Simon was physically forceful and terrified her. Bree said, ‘I was instructed to keep quiet, and I was also told not to say anything about it afterwards’.

Bree told the Commissioner that Simon was not the only ‘foster brother’ to abuse her, and some of the other boys would kiss her and touch her. ‘I just felt like I was dirty and wrong.’

Somehow Bree’s mother heard about what Simon was doing, and asked Bree what had happened. Bree disclosed the abuse, and her mother told the board of management who was responsible for the home. Their advice was to put a lock on Bree’s door. ‘I was locked in at night ... I think I felt a little bit like I was being punished.’

Simon remained ‘free to roam the house’ as he wished. He was not asked to leave the home, and stayed there a couple more years, so she had to encounter him at meals and in common areas. This was very difficult for Bree, and she was not offered any counselling or support.

Eventually Simon was sent away after it was discovered he had sexually assaulted another girl outside the home. Bree believes that if the incidents of abuse against her had been handled properly, the abuse of the other girl might have been prevented.

Bree is aware that Simon himself was abused as a child before he came into care.
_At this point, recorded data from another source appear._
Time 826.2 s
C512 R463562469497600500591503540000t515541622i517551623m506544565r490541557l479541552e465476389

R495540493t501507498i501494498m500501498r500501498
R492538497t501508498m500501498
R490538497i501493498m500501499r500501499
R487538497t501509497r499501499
She is unsure whether to report him to police now, and is not interested in taking any civil action.

It has been hard for Bree’s mother to know that in her attempts to help disadvantaged children, her own children were put in danger. Bree recommended better education for foster parents to help them understand potential risks, and instances of abuse by foster children better managed.

‘No child should be put at risk through poor placement of potentially high risk foster children, through poor education programs to prepare potential foster parents, by mismanagement of offences or placing too much burden on the foster parents. Instances of sexual abuse, regardless of the offender, should be reported to the appropriate channels and psychological input should be implemented immediately for both victims and offenders.’
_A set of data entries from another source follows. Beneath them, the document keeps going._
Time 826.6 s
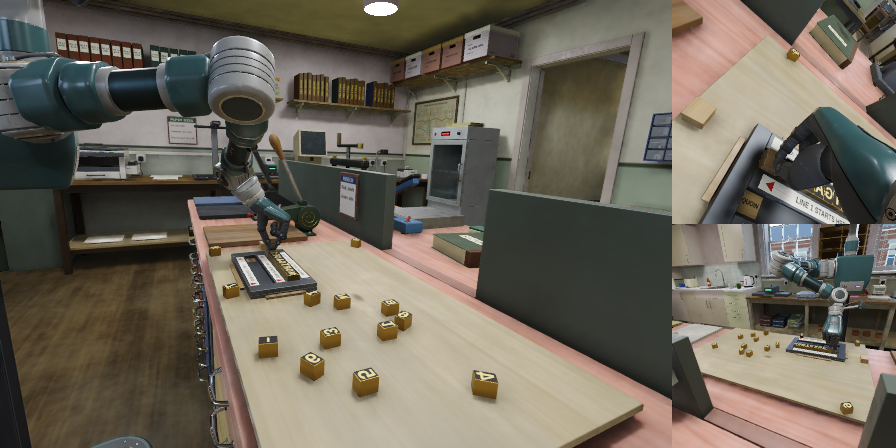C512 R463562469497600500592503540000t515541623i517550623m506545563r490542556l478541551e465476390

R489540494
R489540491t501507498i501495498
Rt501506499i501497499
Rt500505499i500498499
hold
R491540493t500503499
The abuse left Bree with significant mental health issues, including agoraphobia, anxiety, and substance misuse. She spent time in a psychiatric facility after becoming suicidal. ‘I still to this day cannot sleep in the dark. I can’t sleep without the door open so I have an escape. I slept in with my parents up until I was 17 years old.’ She began drinking heavily in her teens to help her sleep.
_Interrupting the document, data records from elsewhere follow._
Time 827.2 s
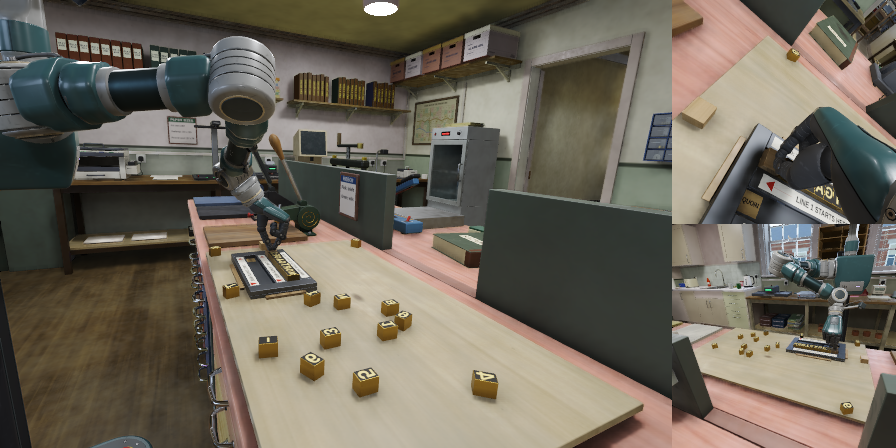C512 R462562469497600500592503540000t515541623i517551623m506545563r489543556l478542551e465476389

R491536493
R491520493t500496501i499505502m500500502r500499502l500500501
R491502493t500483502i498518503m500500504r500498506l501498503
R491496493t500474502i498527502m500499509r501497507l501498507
Bree became pregnant at 17. She kept her child, but struggled psychologically early on. ‘I think I went to the GP after I had my daughter because I was having some really dark thoughts then. And they diagnosed me with post-natal depression and put me on an antidepressant.’ She received some counselling, but did not speak about the abuse then.

She recognises she was in ‘constant fear’ of her child being harmed. ‘She always slept with me growing up. She probably now thinks that’s a bit weird. But I always felt safer with her in my bed.’

Bree can’t quite remember how she first got in touch with a sexual assault counsellor, but thinks maybe her GP arranged this. ‘Probably in my early 20s I started to talk to professionals about it ... The first person I remember that actually said to me “do you know what, you don’t have to tell me everything that happened”, was the first person I wanted to tell. It was because there was no pressure on me to do it. Because otherwise I could say it, but it was a script.’

Over a few months with this counsellor ‘we had some one-on-ones, and then some group session’. At the time, she found this beneficial. ‘It was the first time that I think it had been validated for me that it was something that would have such a huge impact, and continue to (which was annoying, and still annoys me) ... It was sort of an empowering process.’

These days, Bree tries to practise self-care. ‘I’m more committed to what it takes to get through every day, and not over-commit myself. And it’s a work in progress. I am alone. I live alone ... I don’t have a relationship. I don’t foresee myself having one any time soon. It’s pretty lonely.’

Speaking to the Royal Commission has also been an empowering process for Bree, as she told the Commissioner. ‘The fact that you have taken my story and considered it worthy of your time is so important to me.’